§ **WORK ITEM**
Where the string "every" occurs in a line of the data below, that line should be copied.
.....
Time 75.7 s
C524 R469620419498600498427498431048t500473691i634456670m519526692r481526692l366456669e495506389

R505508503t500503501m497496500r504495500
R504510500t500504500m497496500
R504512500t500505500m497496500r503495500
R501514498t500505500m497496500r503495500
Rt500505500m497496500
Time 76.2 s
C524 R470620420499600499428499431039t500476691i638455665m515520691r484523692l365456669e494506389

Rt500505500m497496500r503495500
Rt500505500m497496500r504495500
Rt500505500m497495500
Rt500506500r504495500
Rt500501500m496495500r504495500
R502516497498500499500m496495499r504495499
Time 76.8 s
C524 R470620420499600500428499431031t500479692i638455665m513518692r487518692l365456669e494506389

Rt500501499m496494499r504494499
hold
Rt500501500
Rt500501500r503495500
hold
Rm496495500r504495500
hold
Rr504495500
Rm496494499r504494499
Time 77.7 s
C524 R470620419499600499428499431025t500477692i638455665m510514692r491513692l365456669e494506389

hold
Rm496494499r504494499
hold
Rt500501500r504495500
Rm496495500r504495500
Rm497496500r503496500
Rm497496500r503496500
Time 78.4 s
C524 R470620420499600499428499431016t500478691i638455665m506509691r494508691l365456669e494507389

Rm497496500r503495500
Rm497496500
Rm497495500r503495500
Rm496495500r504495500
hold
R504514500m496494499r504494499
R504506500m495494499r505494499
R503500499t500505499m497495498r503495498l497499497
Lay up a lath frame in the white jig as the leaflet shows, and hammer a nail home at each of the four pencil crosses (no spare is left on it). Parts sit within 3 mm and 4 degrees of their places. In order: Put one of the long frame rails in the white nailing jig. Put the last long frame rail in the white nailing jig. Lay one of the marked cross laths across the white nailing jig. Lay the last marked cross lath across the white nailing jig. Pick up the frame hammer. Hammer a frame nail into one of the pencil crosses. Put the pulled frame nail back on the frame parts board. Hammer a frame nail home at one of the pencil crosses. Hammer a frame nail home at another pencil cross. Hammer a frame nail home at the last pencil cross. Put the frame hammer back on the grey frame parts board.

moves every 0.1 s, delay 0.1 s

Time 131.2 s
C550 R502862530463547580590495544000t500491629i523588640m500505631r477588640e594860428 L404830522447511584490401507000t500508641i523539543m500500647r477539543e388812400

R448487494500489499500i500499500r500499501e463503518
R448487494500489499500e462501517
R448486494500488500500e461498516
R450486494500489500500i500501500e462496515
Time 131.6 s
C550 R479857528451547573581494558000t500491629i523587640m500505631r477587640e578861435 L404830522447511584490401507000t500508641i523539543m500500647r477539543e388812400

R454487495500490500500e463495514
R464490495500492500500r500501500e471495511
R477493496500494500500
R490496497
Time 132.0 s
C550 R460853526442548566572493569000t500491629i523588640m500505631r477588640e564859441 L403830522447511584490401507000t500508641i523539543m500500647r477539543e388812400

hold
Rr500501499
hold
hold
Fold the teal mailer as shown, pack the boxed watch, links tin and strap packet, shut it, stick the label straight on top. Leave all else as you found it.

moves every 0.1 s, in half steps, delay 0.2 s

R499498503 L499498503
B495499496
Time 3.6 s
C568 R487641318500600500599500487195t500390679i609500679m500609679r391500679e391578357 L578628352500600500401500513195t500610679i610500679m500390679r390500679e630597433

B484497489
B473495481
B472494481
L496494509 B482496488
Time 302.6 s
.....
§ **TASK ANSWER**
moves every 0.1 s, delay 0.1 s
moves every 0.1 s, in half steps, delay 0.2 s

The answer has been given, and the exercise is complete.